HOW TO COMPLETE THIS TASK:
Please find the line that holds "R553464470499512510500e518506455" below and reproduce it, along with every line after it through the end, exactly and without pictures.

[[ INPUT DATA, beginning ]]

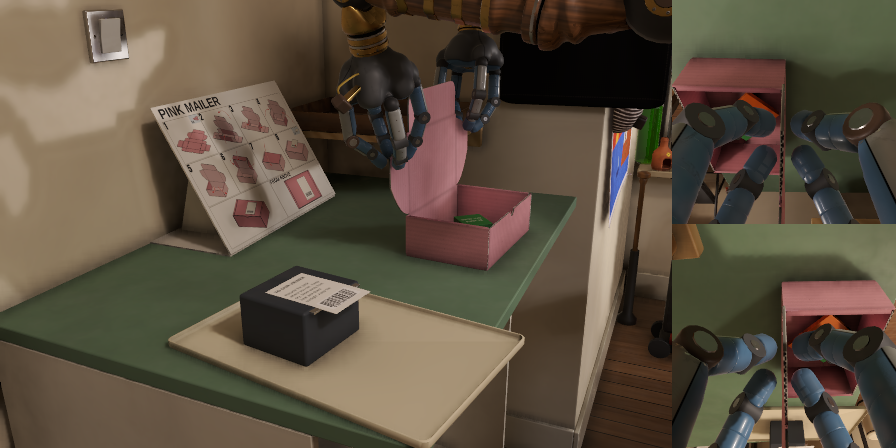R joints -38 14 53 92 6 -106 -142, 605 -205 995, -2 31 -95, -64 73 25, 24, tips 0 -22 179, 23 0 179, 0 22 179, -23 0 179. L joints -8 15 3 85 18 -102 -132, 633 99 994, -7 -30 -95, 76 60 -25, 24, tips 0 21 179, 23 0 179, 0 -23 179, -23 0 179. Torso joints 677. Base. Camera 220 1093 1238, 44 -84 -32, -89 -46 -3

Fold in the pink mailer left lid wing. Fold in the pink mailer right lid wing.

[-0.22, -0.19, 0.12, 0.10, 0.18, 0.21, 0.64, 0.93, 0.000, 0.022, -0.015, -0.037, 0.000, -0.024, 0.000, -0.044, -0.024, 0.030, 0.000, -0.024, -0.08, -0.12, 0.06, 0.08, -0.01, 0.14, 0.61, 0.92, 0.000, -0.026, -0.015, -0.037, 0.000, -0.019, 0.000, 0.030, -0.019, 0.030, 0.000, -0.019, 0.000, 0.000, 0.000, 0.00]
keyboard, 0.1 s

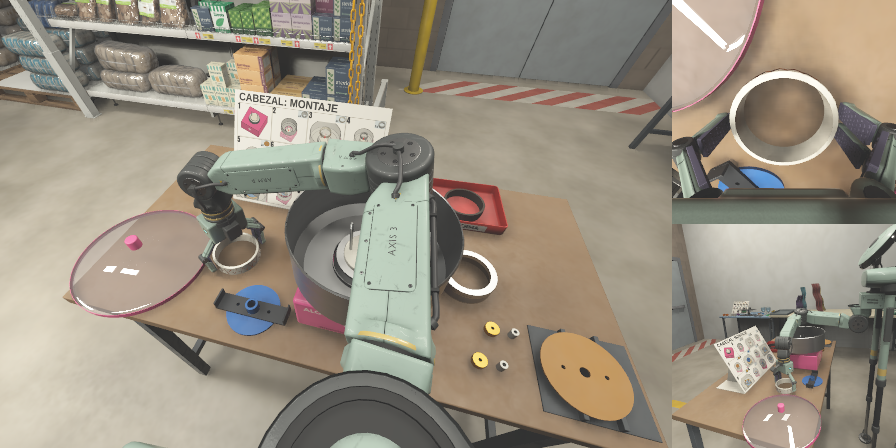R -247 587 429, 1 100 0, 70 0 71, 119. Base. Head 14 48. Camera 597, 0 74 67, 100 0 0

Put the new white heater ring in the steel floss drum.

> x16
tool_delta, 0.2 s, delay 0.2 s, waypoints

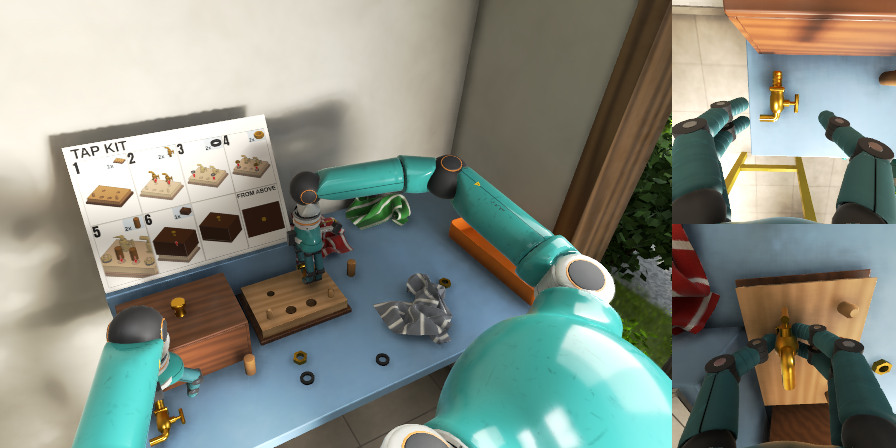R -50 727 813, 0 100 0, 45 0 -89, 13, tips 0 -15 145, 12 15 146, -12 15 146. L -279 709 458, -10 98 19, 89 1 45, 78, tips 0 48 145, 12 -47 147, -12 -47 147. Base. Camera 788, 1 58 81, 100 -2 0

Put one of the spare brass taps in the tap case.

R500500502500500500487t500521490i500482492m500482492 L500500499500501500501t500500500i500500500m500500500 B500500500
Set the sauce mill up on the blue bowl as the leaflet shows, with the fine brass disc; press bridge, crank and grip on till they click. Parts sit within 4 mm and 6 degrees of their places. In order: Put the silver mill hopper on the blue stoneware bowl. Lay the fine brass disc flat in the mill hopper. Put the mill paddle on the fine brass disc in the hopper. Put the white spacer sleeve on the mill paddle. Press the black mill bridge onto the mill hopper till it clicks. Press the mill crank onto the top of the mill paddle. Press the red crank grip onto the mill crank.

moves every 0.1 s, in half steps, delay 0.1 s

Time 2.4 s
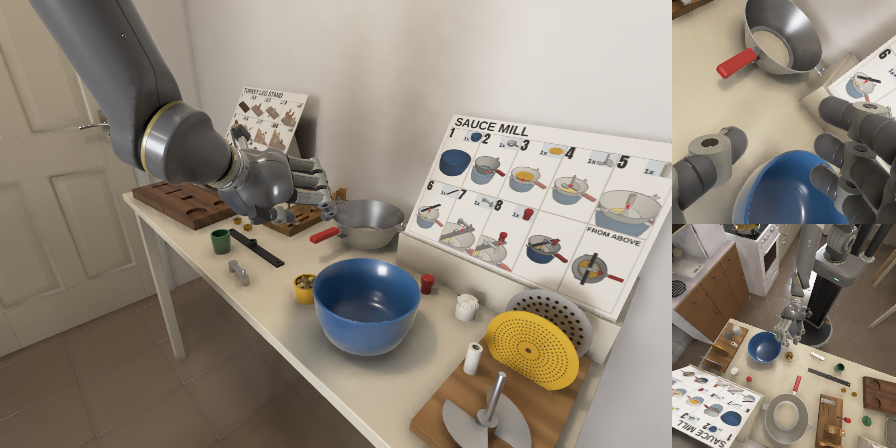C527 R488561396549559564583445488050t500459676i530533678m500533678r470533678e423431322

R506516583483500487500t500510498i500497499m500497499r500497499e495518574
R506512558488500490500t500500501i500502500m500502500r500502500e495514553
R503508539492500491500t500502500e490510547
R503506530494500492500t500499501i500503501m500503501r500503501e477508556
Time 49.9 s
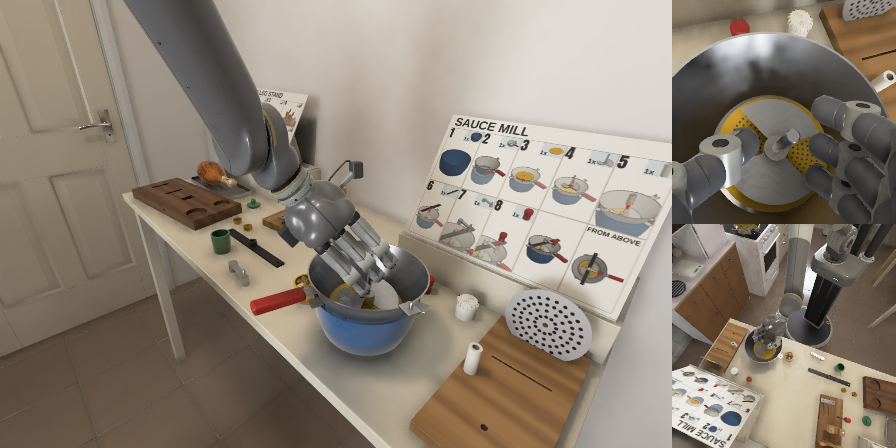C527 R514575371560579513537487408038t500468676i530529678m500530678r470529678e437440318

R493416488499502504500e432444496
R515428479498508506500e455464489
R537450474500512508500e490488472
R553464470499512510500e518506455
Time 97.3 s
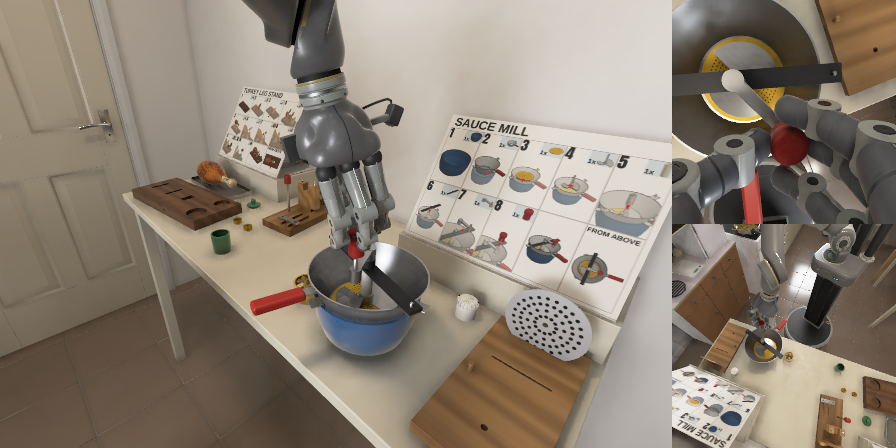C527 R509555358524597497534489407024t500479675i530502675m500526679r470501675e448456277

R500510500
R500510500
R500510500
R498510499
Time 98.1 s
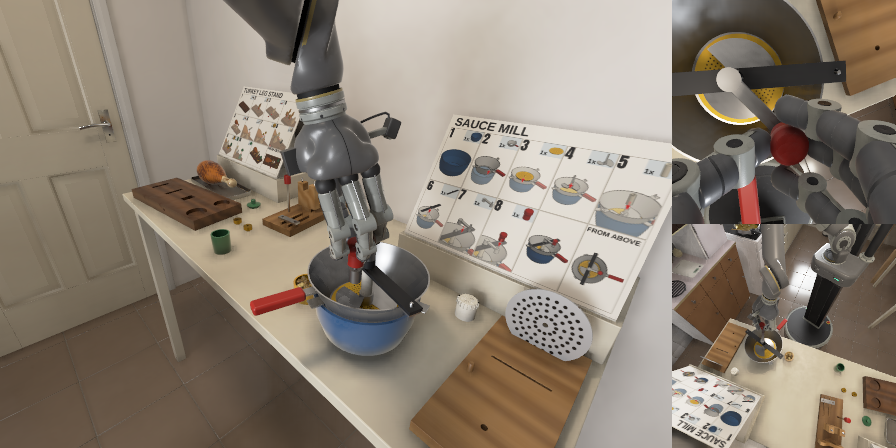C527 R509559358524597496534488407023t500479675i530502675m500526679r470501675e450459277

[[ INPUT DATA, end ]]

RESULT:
R553464470499512510500e518506455
Time 97.3 s
C527 R509555358524597497534489407024t500479675i530502675m500526679r470501675e448456277

R500510500
R500510500
R500510500
R498510499
Time 98.1 s
C527 R509559358524597496534488407023t500479675i530502675m500526679r470501675e450459277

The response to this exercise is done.